3. The Promised Land
Obviously the lack of grassroots governance institutions was becoming more and
more of a problem as the level of political awareness and literacy was increasing and the
centralised trickle down type of development was coming apart at the seams. There was a
need to provide a third tier of democratic institutions to take some of the pressure of
accountability off the shoulders of the state and central governments. Consequently the
pressure building up within the mainstream parties and from various mass organisations
and NGOs finally led to the passing of the 73rd Constitutional Amendment in 1992
making Panchayati Raj mandatory. As a result of a concerted campaign conducted by the
National Front for Tribal Self-Rule the Scheduled Tribal Areas were excluded from the
purview of these amendments.
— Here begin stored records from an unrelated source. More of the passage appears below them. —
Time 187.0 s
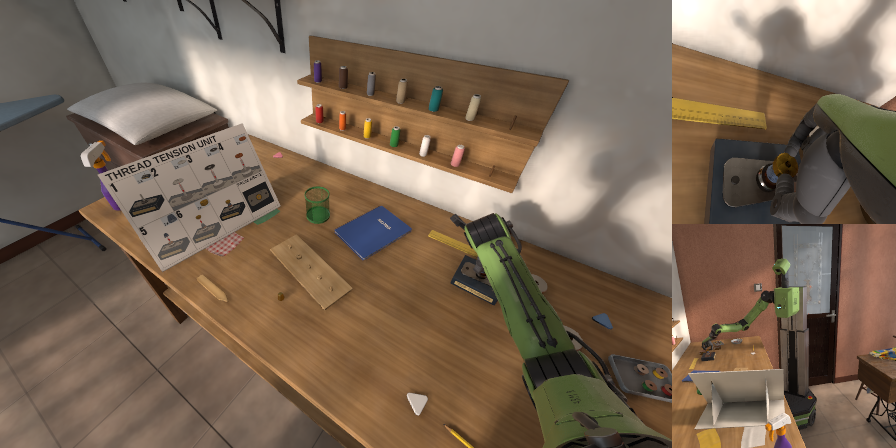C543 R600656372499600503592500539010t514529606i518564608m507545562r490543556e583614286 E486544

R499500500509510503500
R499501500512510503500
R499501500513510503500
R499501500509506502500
Article 243M (4) (2) of Part IX of the Constitution
envisages that "Parliament may by law extend the Provisions of this part to the Scheduled
Areas..... subject to such exceptions and modifications as may be specified in such a law".
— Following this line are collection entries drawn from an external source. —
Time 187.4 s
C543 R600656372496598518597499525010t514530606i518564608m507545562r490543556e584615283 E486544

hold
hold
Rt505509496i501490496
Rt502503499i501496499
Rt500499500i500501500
Thus this was the first time that a central law had not been automatically extended to the
Scheduled Areas. It was also stated that such a law enacted by Parliament would not
amount to an amendment of the Constitution and could thus be passed by a simple
majority. Provision for this special law was made keeping in mind the failure of the
Governors to implement the enabling provisions of the Fifth Schedule.
There was, however, no enthusiasm shown by the central government to pass this
special act and extend the provisions of the 73rd amendment to the scheduled areas.
Finally the Government of India constituted a Committee of Members of Parliament and
Experts in 1994 to suggest the framework of the special law to be enacted for this purpose
and the changes necessary in other acts to accord with the spirit of the new act. This
committee, which has since come to be known as the Bhuria Committee after its
chairman ex-M.P. Shri Dilip Singh Bhuria submitted its Report on January 17th 1995.
Some of the important recommendations of the Committee are as follows (Sharma, 1995)
1. The community habitation like a hamlet rather than an administrative unit
like a village should be the basic unit of the system of self-rule in tribal
areas and this should be designated as the Gram Sabha.
2. The Gram Sabha would function on the basis of consensus.
3. The Gram Sabha would concern itself with all matters of day to day life
including command over natural resources, resolutions of disputes,
investigation and adjudication of all matters including debts and
management of institutions such as schools, cooperatives, health centres
etc. It would also be responsible for execution of all developmental

6
programmes including the selection of beneficiaries. The administrative
personnel at the village level would function under its control.
4. The higher level institutions from the Gram Panchayat to the District
Councils would all have appellate jurisdiction and would be able to
undertake development works at their level and be constituted by people
directly elected from the Gram Sabhas.
5. The demographic structure of some tribal areas has undergone significant
change because of heavy influx of population of non-tribals and so a
majority of members in all elected bodies as also their chairman and
deputy chairman should be tribals.
6. The tribal areas are mostly situated on the boundaries of administrative
units be they blocks, districts or states and so a reorganisation of tribal
areas should be undertaken so as to constitute tribal administrative units
with homogeneous social, economic, geographical and ethnic parameters.
This reorganisation should be completed within two years.
7. Many tribal areas have not been included in any of the Scheduled Areas.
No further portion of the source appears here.